Additional trends include increased pricing for cybersecurity policies due to the increase in cybersecurity attacks, incomplete information for insurers underwriting and pricing cybersecurity policies (including the full extent of damages still to be seen), and disputes about cybersecurity coverage in existing policies (including, e.g., silent cyber risk in crime and liability policies).

 

Insurance Coverage Law Center: What kinds of insurance litigation do you expect to see more of in 2022?

Eric Dinallo: As regulators begin to provide more guidance on the intersection of AI and discrimination, we believe we could see more targeted exams and enforcement actions around potential proxy discrimination involving large data sets or advanced modeling techniques.  As we have mentioned above and throughout our Debevoise webcasts, we are working with insurers to face complex, ongoing challenges regarding which factors they may use in their underwriting and which frameworks should be followed in integrating complex or novel technologies.

We also expect that insurers will need to be vigilant in the areas of ESG, including regarding climate risks in assets and liabilities, and in DEI issues.

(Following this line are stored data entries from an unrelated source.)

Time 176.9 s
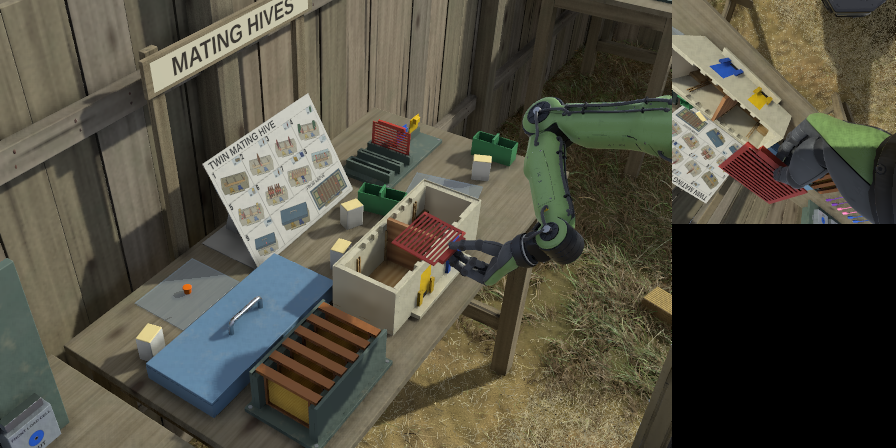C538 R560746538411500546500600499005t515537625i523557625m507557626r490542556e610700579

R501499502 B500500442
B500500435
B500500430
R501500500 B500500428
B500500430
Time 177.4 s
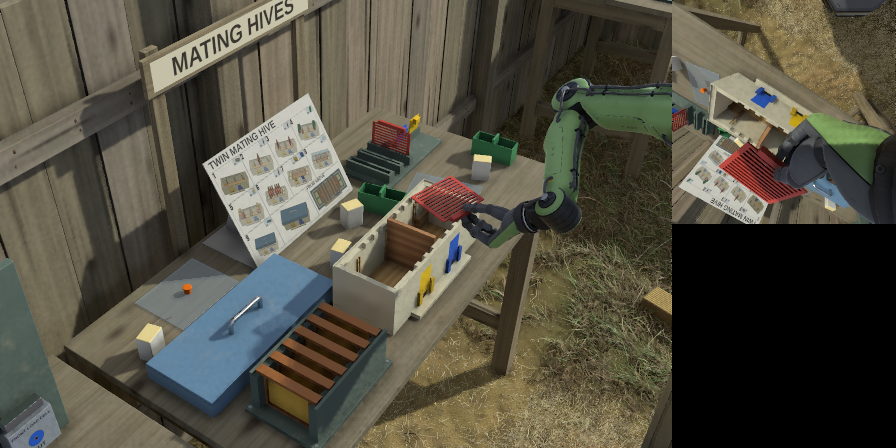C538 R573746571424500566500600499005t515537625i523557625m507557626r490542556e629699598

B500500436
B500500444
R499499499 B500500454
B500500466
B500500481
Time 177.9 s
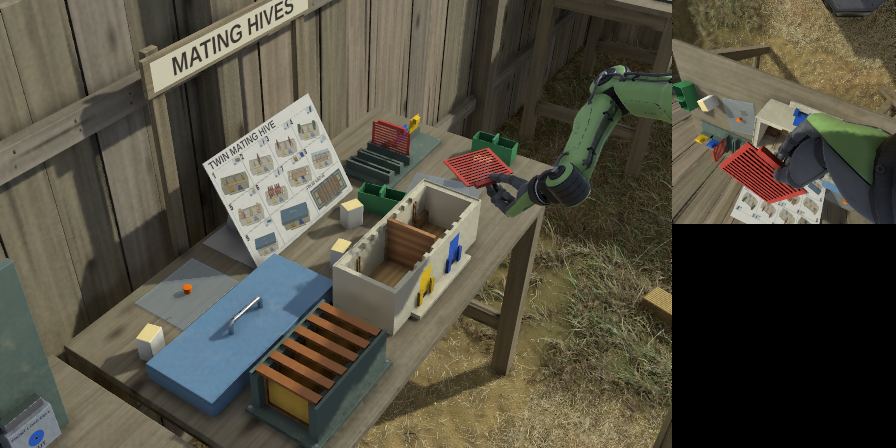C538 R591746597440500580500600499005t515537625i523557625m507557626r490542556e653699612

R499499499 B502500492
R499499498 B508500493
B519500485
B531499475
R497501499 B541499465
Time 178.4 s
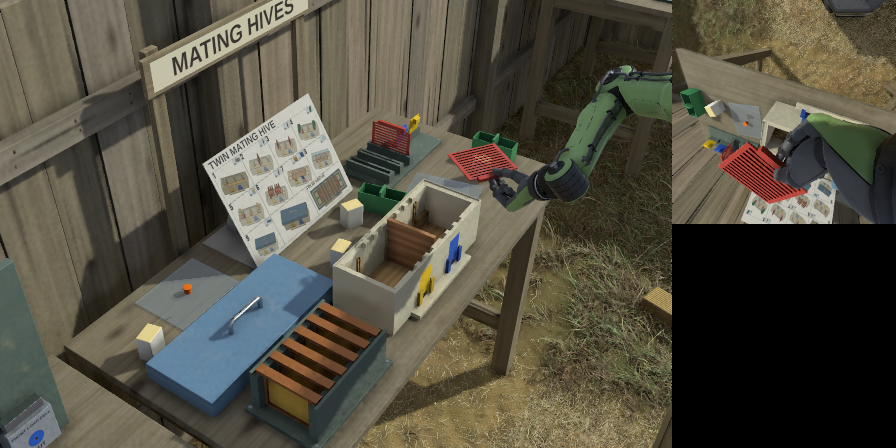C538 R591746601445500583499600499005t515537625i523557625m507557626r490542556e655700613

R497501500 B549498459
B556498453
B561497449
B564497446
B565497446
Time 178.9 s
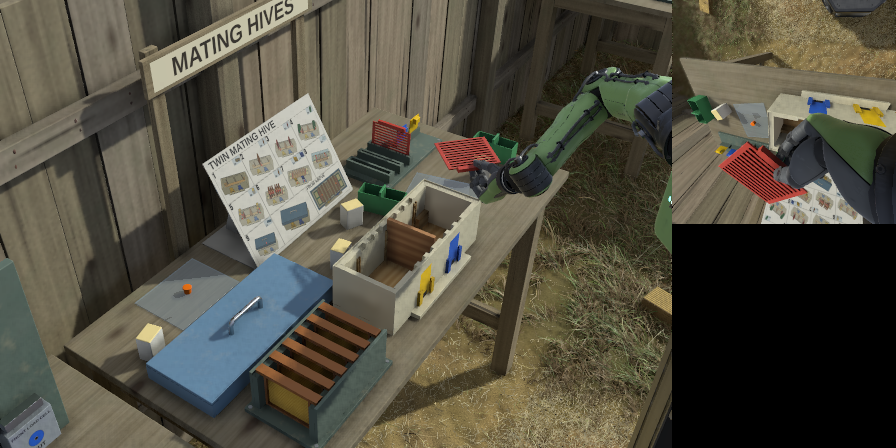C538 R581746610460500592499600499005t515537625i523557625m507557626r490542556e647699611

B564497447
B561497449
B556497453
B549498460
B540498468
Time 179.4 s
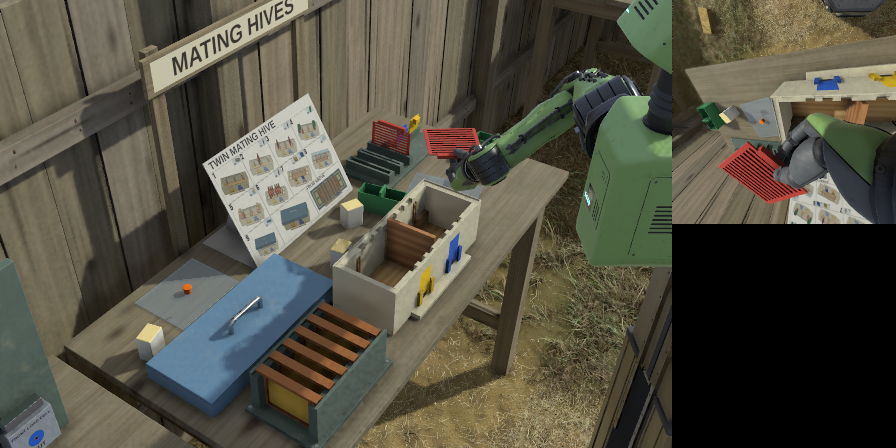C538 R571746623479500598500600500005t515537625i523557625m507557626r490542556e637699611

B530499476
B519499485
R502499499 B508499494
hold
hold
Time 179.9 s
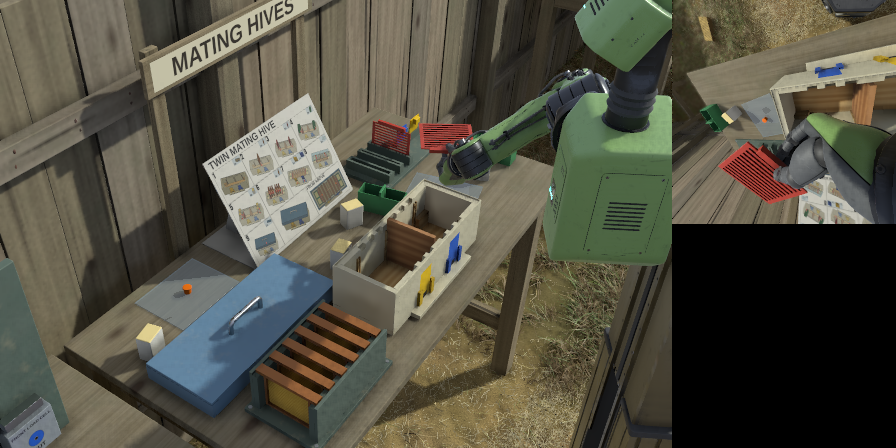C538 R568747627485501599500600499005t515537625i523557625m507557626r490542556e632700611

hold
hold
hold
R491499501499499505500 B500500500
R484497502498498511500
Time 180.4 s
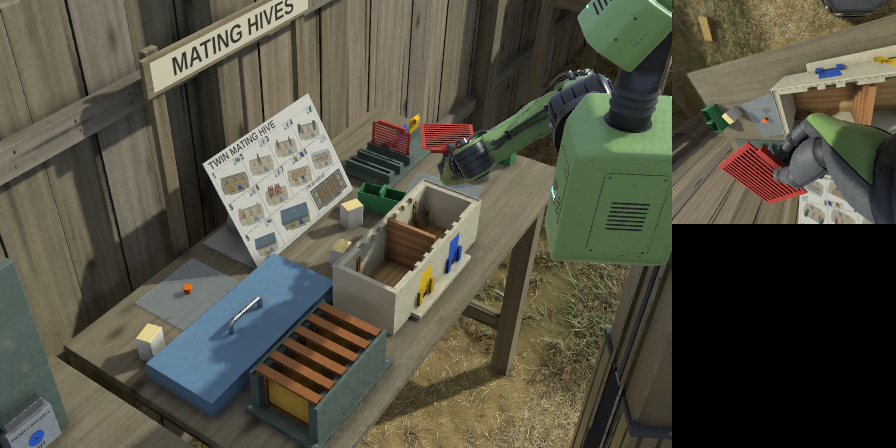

Regarding cybersecurity, the DFS has stated that it intends to reopen Part 500 for refinement to take into account the changing landscape of cybersecurity in the five years since the DFS promulgated the regulation (e.g., the greatly increased incidence of ransomware).  Also, cyber insurance is now sought by a much broader array of businesses and will be tested against losses and policyholder expectations.

 

Insurance Coverage Law Center: Is there anything else about the transition between 2021 and 2022 that you think will have an impact on the insurance industry?

Eric Dinallo: We believe the next year will see the insurance industry and regulators strongly focus on determining what constitutes proxy discrimination and what does not, better defining appropriate practices in this area.  Additionally, regulators and insurers will continue to assess ESG issues.  There is serious work to be done by regulators and insurers, which have been collaborating more and more on complex challenges that need to be addressed more and more swiftly.